To study the crystalline structure and phase composition of the sample, the XRD pattern of the Bi₂Fe₄O₉ sample can be seen in Figure 1A. The pure Bi₂Fe₄O₉ nanoparticles successfully synthesized by the hydrothermal method are well-crystallized without any impurities and attribute the orthorhombic structure in accordance with the standard data (JSPDS card No.25-0090). From Figure 1B, the Raman spectrum shows the typical G band at 1,570 cm⁻¹ and D band at 1,340 cm⁻¹. Here, I_D/I_G, which presents the intensity ratio of D band (disordered carbon) to G band (sp² carbon), is a common standard for determining the degree of disorder of graphitic layers (Wang et al., 2018; Xu et al., 2018b). According to the Raman spectra in Figure 1B, it is not difficult to conclude that the value of I_D/I_G for rGO (1.61) is higher than the value of GO (1.06), reflecting a higher degree of in- plane defect and edge defect in the rGO due to the reduction process. These defects are closely related to the microwave absorption ability of the materials (Wang et al., 2013). The FT-IR spectrum of GO and rGO are given in Figure 1C in the range of 500–4,000 cm⁻¹. For pure GO, the broad peak located at about 3,350 cm⁻¹ corresponds to O-H stretching vibrations of hydroxyl groups and HOH hydrogen-bonded owing to residual water (Pan et al., 2017; Zhu et al., 2019). The characteristic peak presenting at 1,715 and 1,614 cm⁻¹ represent the C = O stretching vibration of carbonyl groups and the C = C skeletal stretching vibration of aromatic carbon. As for the peak at 1,372 and 1,039 cm⁻¹, this can be considered to be carboxy C-OH stretching vibration and epoxy C-O stretching vibration (Xu et al., 2018b). For rGO, it is obvious that quite a few oxygen-containing functional groups have gone, and the reduction of the hydroxyl peak has exhibited some offset according to the FT-IR spectra, indicating the high reduction of GO. And the new peaks which appeared around 1,164 cm⁻¹ are the peak of secondary ammonia produced by hydrazine hydrate in the reduction process. Figure 1D, The M-H curves show that the BFO sample is a weakly magnetic substance and with the introduction of rGO, the saturation magnetization decreases further which indicates that dielectric loss plays an important role in Bi₂Fe₄O₉/rGO nanohybrids.

FIGURE 1

Figure 1. (A) XRD image of Bi₂Fe₄O₉, (B) Raman spectra, (C) FTIR spectra of GO and rGO, (D) magnetic hysteresis loops of Bi₂Fe₄O₉ and all kinds of ratio of BFO: rGO.

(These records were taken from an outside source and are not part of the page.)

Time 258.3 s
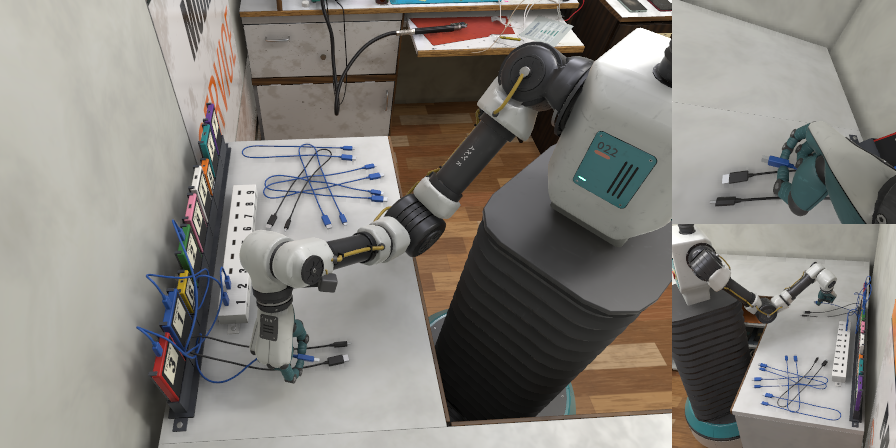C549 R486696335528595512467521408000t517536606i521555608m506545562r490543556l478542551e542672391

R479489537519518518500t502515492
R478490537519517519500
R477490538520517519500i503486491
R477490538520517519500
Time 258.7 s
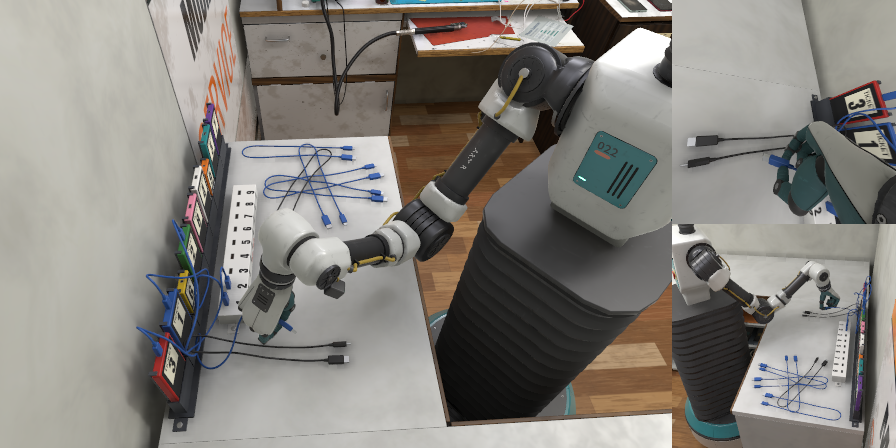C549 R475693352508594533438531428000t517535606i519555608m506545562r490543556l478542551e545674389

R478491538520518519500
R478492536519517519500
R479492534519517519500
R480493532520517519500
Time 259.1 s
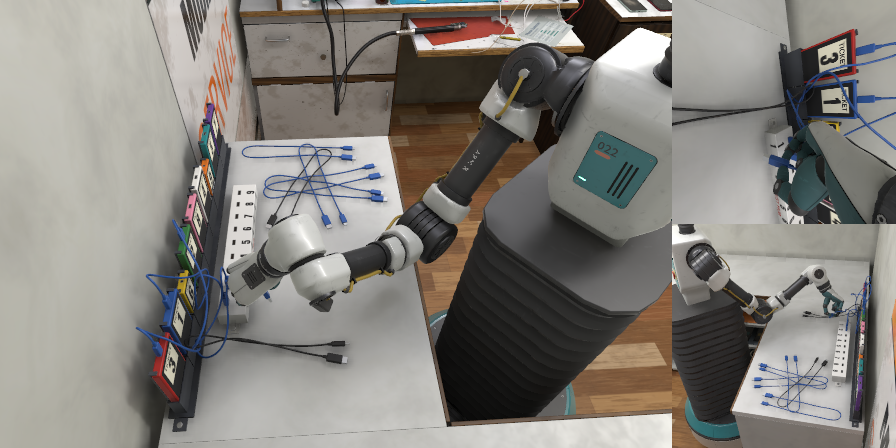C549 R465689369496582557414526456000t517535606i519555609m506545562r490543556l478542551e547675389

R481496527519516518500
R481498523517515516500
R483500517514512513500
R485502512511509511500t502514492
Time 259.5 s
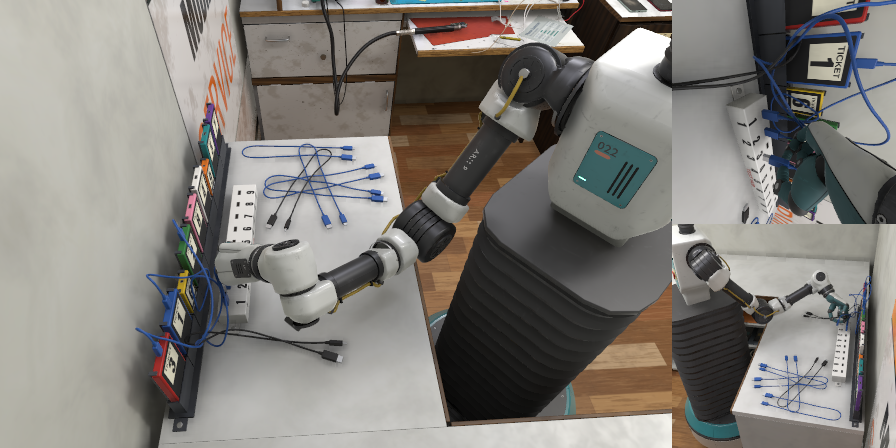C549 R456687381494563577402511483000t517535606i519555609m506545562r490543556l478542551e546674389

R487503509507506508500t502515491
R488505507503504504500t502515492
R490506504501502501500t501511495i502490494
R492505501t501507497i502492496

To further observe the microstructure and morphology of Bi₂Fe₄O₉ and Bi₂Fe₄O₉/rGO nanohybrids, the SEM samples were analyzed. Figures 2a–c present the SEM image of the BFO sample, which shows the uniform bulk Bi₂Fe₄O₉ cubes with an edge length of 300–800 nm. It is observed that the faces of the Bi₂Fe₄O₉ structures are basically flat, though some of these cubes have a little bit of debris on their surface. Furthermore, cubic structure is the only form, and the particles are more regular and easier to prepare in large quantities. From the FESEM image (Figure 2d) for the Bi₂Fe₄O₉/rGO composite, we can easily see that Bi₂Fe₄O₉ cubes with an orderly pore distribution are embedded on the graphene, showing a noticeable 3D bulk-like morphology. To explore the distribution of elements, elemental mappings of Bi₂Fe₄O₉/rGO nanohybrids are displayed in Figures S1c, S2. The elemental mapping images indicate that Bi, Fe, O, and C disperse homogeneously in Bi₂Fe₄O₉/rGO nanohybrids. The good dispersion of these nanocubes in rGO may contribute significantly to the EM wave absorption properties.

FIGURE 2

Figure 2. SEM image (a,b,c) of Bi₂Fe₄O₉ nanocube, FESEM image (d) of Bi₂Fe₄O₉/rGO nanohybrids.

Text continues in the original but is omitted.